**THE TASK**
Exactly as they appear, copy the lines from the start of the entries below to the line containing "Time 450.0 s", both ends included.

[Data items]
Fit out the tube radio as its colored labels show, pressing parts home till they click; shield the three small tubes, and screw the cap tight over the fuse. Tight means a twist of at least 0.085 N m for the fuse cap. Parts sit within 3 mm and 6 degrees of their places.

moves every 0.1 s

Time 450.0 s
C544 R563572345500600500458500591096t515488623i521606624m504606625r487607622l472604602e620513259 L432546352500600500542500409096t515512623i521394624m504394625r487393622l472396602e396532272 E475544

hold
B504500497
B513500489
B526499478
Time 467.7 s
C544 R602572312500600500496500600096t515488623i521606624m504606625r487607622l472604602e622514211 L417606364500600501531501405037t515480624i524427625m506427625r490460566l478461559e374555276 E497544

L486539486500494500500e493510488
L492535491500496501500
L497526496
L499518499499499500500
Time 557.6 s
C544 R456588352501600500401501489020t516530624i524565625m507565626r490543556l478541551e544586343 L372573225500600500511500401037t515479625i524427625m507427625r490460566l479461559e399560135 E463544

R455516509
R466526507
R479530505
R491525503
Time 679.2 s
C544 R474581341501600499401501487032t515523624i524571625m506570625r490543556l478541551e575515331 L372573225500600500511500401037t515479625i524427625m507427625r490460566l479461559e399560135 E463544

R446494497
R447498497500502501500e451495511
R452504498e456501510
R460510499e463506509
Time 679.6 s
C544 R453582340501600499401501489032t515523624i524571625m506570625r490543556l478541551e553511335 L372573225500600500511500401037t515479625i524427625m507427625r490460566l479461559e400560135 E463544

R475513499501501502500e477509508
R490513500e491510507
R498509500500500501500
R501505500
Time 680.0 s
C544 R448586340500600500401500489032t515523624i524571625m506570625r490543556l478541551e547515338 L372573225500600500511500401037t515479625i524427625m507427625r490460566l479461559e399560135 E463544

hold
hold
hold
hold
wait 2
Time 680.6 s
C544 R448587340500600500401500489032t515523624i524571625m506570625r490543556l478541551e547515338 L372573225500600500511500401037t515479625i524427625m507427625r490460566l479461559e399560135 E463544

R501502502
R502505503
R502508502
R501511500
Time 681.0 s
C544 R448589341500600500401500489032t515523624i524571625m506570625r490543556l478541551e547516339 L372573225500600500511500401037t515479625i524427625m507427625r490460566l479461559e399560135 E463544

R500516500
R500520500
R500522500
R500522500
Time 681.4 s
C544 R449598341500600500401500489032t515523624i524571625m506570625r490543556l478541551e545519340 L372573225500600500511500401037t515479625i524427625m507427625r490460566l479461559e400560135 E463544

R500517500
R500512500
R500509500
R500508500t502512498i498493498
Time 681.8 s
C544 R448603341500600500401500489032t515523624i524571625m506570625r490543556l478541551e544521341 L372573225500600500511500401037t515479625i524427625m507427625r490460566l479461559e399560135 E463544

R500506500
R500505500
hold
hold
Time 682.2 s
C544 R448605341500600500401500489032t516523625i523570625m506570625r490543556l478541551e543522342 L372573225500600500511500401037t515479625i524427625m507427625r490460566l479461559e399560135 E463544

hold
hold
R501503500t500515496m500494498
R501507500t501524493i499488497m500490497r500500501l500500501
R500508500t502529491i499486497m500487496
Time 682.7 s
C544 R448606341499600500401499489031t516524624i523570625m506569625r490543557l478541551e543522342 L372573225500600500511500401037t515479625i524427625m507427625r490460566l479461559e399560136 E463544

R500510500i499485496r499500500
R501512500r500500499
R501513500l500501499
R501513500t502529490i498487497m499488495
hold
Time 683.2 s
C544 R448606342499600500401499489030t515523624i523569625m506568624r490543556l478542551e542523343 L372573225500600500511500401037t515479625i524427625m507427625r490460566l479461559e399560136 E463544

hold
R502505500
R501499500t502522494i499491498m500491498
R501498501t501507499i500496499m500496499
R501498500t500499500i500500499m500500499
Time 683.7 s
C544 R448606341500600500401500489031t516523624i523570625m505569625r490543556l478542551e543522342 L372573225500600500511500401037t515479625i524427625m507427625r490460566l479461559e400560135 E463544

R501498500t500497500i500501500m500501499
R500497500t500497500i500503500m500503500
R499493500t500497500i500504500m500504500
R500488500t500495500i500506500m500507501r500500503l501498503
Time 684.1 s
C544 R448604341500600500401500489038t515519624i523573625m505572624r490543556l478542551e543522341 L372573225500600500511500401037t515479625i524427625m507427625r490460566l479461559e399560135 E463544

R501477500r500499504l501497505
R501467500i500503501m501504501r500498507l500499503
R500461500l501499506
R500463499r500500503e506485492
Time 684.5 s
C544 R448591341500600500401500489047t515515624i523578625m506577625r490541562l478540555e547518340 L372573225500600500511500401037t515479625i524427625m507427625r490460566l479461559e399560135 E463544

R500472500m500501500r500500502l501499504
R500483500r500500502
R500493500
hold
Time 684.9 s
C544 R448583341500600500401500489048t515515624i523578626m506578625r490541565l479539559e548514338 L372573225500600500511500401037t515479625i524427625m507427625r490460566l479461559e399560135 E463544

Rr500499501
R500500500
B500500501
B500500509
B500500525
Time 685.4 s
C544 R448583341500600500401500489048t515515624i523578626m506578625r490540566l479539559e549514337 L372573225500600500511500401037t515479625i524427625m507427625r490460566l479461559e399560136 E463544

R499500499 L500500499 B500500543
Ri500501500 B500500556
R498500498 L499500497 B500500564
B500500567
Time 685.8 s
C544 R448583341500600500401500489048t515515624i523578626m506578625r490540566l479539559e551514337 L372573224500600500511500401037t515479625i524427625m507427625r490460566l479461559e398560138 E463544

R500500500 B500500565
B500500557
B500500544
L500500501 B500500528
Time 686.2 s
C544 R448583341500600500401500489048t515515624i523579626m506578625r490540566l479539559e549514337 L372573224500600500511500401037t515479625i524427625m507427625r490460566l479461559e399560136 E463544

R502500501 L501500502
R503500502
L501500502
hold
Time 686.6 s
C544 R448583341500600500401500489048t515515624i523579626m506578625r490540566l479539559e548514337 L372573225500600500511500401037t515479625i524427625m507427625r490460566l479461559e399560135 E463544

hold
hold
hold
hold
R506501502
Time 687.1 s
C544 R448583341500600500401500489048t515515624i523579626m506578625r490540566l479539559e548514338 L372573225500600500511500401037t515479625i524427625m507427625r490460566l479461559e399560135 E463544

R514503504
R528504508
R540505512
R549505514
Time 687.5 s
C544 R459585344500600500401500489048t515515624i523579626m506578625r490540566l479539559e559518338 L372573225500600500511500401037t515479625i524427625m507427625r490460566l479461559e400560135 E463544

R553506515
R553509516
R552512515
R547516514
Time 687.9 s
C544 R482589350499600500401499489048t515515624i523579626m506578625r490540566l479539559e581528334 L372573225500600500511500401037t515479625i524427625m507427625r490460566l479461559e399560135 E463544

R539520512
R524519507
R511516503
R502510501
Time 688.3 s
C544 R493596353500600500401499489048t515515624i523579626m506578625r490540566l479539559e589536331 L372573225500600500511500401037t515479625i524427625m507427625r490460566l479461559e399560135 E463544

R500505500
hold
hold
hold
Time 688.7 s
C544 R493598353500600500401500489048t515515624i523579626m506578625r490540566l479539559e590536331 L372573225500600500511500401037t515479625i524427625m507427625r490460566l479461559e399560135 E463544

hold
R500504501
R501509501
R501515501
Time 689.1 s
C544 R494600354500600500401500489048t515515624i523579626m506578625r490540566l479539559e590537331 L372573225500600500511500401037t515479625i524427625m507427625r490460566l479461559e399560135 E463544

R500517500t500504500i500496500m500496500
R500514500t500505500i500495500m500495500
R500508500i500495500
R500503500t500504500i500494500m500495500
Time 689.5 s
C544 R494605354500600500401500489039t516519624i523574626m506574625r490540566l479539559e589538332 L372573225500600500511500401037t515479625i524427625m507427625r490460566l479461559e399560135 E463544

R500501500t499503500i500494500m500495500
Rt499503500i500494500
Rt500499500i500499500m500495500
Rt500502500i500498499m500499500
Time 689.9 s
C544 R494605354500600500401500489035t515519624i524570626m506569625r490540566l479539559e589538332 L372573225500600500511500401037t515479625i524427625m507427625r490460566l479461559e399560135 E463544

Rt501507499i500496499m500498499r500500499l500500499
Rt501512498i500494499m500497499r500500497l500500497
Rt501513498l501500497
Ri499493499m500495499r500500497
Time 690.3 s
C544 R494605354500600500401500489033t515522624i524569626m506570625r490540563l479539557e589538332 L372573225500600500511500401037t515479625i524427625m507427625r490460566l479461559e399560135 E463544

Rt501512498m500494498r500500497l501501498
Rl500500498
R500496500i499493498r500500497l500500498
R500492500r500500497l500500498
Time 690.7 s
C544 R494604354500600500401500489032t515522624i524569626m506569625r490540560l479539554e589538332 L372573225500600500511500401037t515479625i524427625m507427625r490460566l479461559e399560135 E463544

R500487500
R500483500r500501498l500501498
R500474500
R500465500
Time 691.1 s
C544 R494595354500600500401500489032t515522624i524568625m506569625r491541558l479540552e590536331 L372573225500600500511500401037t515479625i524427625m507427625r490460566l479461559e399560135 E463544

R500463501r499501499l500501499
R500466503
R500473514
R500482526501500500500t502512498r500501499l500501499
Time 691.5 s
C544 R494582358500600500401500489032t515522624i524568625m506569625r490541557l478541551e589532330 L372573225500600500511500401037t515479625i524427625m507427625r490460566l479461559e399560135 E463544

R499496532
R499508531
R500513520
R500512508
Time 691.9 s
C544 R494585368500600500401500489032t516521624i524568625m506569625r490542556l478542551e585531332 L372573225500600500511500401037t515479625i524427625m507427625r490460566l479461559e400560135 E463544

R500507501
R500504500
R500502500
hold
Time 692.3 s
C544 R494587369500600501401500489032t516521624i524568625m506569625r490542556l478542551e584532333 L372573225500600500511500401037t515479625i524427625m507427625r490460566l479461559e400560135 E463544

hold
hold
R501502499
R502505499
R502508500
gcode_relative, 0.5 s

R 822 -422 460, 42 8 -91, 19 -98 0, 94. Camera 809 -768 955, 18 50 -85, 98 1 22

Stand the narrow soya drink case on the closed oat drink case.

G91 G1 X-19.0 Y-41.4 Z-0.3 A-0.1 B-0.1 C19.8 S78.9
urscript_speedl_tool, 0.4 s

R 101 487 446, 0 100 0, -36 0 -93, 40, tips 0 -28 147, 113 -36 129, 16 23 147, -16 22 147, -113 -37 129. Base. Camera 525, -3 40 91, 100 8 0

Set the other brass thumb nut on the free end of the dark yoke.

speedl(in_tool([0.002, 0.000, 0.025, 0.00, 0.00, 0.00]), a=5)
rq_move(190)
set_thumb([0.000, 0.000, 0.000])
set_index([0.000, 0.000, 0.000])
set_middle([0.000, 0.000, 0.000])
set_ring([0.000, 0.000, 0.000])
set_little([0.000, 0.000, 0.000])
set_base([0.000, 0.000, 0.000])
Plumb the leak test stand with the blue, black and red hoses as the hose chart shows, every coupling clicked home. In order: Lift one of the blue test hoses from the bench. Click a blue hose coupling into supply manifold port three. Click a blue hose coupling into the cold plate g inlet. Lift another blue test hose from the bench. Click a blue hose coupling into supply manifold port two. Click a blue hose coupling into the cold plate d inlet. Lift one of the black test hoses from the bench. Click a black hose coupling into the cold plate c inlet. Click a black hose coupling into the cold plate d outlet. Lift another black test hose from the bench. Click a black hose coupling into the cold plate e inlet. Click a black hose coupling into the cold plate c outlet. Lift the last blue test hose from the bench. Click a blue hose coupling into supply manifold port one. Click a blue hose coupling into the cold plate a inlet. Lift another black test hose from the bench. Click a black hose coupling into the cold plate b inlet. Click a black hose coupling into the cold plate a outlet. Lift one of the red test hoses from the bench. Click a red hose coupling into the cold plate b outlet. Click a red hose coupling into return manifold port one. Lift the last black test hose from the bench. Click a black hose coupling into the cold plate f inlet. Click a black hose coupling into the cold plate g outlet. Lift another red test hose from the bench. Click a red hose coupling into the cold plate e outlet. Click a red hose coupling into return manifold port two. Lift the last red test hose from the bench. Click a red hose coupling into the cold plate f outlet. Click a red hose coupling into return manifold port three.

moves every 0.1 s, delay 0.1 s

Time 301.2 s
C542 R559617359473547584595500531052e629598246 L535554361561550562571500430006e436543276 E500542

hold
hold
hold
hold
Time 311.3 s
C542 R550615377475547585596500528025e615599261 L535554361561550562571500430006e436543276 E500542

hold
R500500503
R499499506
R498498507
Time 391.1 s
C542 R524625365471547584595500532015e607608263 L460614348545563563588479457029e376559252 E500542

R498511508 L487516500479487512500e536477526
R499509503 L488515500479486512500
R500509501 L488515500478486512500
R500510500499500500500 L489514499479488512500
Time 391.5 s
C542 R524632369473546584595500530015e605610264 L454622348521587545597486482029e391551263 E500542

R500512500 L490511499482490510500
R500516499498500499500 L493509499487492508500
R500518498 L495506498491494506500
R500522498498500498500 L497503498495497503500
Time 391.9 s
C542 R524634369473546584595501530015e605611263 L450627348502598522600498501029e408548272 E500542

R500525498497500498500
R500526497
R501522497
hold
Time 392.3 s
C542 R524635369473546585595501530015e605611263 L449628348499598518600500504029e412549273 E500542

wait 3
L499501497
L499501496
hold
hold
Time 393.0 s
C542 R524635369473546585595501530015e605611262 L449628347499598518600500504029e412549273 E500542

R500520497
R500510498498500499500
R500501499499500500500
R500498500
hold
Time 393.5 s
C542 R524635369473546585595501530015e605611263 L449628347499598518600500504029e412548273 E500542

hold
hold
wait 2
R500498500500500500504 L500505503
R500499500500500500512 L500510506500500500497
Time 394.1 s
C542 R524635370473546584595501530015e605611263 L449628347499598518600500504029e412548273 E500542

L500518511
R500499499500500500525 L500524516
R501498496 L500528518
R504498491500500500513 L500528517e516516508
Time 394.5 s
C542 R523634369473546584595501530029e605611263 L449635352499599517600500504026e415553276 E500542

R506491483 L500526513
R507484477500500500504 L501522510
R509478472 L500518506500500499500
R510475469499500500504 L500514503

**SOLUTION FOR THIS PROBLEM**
Fit out the tube radio as its colored labels show, pressing parts home till they click; shield the three small tubes, and screw the cap tight over the fuse. Tight means a twist of at least 0.085 N m for the fuse cap. Parts sit within 3 mm and 6 degrees of their places.

moves every 0.1 s

Time 450.0 s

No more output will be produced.